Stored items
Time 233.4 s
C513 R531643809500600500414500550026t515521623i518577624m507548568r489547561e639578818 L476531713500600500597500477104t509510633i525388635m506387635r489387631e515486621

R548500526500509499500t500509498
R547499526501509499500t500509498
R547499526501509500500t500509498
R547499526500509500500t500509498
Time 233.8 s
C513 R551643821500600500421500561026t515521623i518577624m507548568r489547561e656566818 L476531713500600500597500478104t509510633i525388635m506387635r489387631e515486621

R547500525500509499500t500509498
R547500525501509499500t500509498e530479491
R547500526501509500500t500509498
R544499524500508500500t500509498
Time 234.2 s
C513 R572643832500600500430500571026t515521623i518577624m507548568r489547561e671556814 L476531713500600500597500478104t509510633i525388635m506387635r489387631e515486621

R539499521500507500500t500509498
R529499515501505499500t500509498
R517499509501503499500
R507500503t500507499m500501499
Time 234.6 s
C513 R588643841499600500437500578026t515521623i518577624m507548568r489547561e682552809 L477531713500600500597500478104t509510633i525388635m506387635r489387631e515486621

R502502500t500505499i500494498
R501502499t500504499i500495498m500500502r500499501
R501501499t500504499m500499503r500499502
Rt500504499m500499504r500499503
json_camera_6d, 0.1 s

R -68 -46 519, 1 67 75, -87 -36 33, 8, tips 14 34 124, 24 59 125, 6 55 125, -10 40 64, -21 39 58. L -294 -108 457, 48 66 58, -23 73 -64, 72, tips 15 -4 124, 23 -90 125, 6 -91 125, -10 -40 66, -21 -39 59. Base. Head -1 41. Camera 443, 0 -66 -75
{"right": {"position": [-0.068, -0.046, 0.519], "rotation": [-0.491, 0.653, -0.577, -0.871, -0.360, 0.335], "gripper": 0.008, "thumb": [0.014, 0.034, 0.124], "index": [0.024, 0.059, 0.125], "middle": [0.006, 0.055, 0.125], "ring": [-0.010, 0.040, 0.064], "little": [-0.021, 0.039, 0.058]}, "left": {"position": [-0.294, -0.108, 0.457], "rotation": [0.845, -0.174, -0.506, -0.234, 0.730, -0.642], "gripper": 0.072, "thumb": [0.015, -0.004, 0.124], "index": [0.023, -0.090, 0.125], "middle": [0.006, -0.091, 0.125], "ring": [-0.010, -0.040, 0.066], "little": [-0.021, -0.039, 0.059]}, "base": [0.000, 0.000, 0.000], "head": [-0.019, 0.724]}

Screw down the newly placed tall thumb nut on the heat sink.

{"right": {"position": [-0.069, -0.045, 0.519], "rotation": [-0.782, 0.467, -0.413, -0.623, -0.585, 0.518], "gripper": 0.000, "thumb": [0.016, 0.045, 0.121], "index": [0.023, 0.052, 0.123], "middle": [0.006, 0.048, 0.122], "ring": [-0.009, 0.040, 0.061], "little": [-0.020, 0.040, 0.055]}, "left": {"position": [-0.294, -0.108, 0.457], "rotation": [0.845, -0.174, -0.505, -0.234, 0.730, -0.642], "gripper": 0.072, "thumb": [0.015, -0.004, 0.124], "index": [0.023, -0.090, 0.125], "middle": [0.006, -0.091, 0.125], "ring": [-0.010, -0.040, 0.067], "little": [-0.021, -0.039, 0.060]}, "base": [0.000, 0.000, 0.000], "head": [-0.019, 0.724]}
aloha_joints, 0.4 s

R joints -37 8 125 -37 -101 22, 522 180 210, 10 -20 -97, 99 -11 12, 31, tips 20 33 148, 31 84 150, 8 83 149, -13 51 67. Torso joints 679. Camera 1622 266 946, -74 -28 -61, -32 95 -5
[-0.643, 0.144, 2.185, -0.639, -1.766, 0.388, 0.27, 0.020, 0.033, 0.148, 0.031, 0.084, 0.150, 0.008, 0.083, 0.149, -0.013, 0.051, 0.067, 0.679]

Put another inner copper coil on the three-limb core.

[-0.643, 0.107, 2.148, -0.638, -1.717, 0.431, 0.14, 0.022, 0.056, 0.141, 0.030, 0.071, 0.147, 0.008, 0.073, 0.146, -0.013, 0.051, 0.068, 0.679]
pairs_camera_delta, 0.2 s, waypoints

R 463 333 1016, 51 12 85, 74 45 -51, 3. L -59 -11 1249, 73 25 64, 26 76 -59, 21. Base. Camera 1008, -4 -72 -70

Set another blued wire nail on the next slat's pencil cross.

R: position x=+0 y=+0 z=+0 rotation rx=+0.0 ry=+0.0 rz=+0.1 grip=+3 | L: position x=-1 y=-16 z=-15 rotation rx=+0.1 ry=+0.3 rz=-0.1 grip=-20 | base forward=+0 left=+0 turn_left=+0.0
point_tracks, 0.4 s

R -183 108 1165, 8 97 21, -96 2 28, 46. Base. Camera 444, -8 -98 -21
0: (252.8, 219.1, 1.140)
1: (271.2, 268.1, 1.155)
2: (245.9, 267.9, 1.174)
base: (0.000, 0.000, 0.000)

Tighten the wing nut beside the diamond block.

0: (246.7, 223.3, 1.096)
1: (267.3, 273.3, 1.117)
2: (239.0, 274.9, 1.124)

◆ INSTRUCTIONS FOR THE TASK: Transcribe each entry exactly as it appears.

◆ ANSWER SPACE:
Time 233.4 s
C513 R531643809500600500414500550026t515521623i518577624m507548568r489547561e639578818 L476531713500600500597500477104t509510633i525388635m506387635r489387631e515486621

R548500526500509499500t500509498
R547499526501509499500t500509498
R547499526501509500500t500509498
R547499526500509500500t500509498
Time 233.8 s
C513 R551643821500600500421500561026t515521623i518577624m507548568r489547561e656566818 L476531713500600500597500478104t509510633i525388635m506387635r489387631e515486621

R547500525500509499500t500509498
R547500525501509499500t500509498e530479491
R547500526501509500500t500509498
R544499524500508500500t500509498
Time 234.2 s
C513 R572643832500600500430500571026t515521623i518577624m507548568r489547561e671556814 L476531713500600500597500478104t509510633i525388635m506387635r489387631e515486621

R539499521500507500500t500509498
R529499515501505499500t500509498
R517499509501503499500
R507500503t500507499m500501499
Time 234.6 s
C513 R588643841499600500437500578026t515521623i518577624m507548568r489547561e682552809 L477531713500600500597500478104t509510633i525388635m506387635r489387631e515486621

R502502500t500505499i500494498
R501502499t500504499i500495498m500500502r500499501
R501501499t500504499m500499503r500499502
Rt500504499m500499504r500499503
json_camera_6d, 0.1 s

R -68 -46 519, 1 67 75, -87 -36 33, 8, tips 14 34 124, 24 59 125, 6 55 125, -10 40 64, -21 39 58. L -294 -108 457, 48 66 58, -23 73 -64, 72, tips 15 -4 124, 23 -90 125, 6 -91 125, -10 -40 66, -21 -39 59. Base. Head -1 41. Camera 443, 0 -66 -75
{"right": {"position": [-0.068, -0.046, 0.519], "rotation": [-0.491, 0.653, -0.577, -0.871, -0.360, 0.335], "gripper": 0.008, "thumb": [0.014, 0.034, 0.124], "index": [0.024, 0.059, 0.125], "middle": [0.006, 0.055, 0.125], "ring": [-0.010, 0.040, 0.064], "little": [-0.021, 0.039, 0.058]}, "left": {"position": [-0.294, -0.108, 0.457], "rotation": [0.845, -0.174, -0.506, -0.234, 0.730, -0.642], "gripper": 0.072, "thumb": [0.015, -0.004, 0.124], "index": [0.023, -0.090, 0.125], "middle": [0.006, -0.091, 0.125], "ring": [-0.010, -0.040, 0.066], "little": [-0.021, -0.039, 0.059]}, "base": [0.000, 0.000, 0.000], "head": [-0.019, 0.724]}

Screw down the newly placed tall thumb nut on the heat sink.

{"right": {"position": [-0.069, -0.045, 0.519], "rotation": [-0.782, 0.467, -0.413, -0.623, -0.585, 0.518], "gripper": 0.000, "thumb": [0.016, 0.045, 0.121], "index": [0.023, 0.052, 0.123], "middle": [0.006, 0.048, 0.122], "ring": [-0.009, 0.040, 0.061], "little": [-0.020, 0.040, 0.055]}, "left": {"position": [-0.294, -0.108, 0.457], "rotation": [0.845, -0.174, -0.505, -0.234, 0.730, -0.642], "gripper": 0.072, "thumb": [0.015, -0.004, 0.124], "index": [0.023, -0.090, 0.125], "middle": [0.006, -0.091, 0.125], "ring": [-0.010, -0.040, 0.067], "little": [-0.021, -0.039, 0.060]}, "base": [0.000, 0.000, 0.000], "head": [-0.019, 0.724]}
aloha_joints, 0.4 s

R joints -37 8 125 -37 -101 22, 522 180 210, 10 -20 -97, 99 -11 12, 31, tips 20 33 148, 31 84 150, 8 83 149, -13 51 67. Torso joints 679. Camera 1622 266 946, -74 -28 -61, -32 95 -5
[-0.643, 0.144, 2.185, -0.639, -1.766, 0.388, 0.27, 0.020, 0.033, 0.148, 0.031, 0.084, 0.150, 0.008, 0.083, 0.149, -0.013, 0.051, 0.067, 0.679]

Put another inner copper coil on the three-limb core.

[-0.643, 0.107, 2.148, -0.638, -1.717, 0.431, 0.14, 0.022, 0.056, 0.141, 0.030, 0.071, 0.147, 0.008, 0.073, 0.146, -0.013, 0.051, 0.068, 0.679]
pairs_camera_delta, 0.2 s, waypoints

R 463 333 1016, 51 12 85, 74 45 -51, 3. L -59 -11 1249, 73 25 64, 26 76 -59, 21. Base. Camera 1008, -4 -72 -70

Set another blued wire nail on the next slat's pencil cross.

R: position x=+0 y=+0 z=+0 rotation rx=+0.0 ry=+0.0 rz=+0.1 grip=+3 | L: position x=-1 y=-16 z=-15 rotation rx=+0.1 ry=+0.3 rz=-0.1 grip=-20 | base forward=+0 left=+0 turn_left=+0.0
point_tracks, 0.4 s

R -183 108 1165, 8 97 21, -96 2 28, 46. Base. Camera 444, -8 -98 -21
0: (252.8, 219.1, 1.140)
1: (271.2, 268.1, 1.155)
2: (245.9, 267.9, 1.174)
base: (0.000, 0.000, 0.000)

Tighten the wing nut beside the diamond block.

0: (246.7, 223.3, 1.096)
1: (267.3, 273.3, 1.117)
2: (239.0, 274.9, 1.124)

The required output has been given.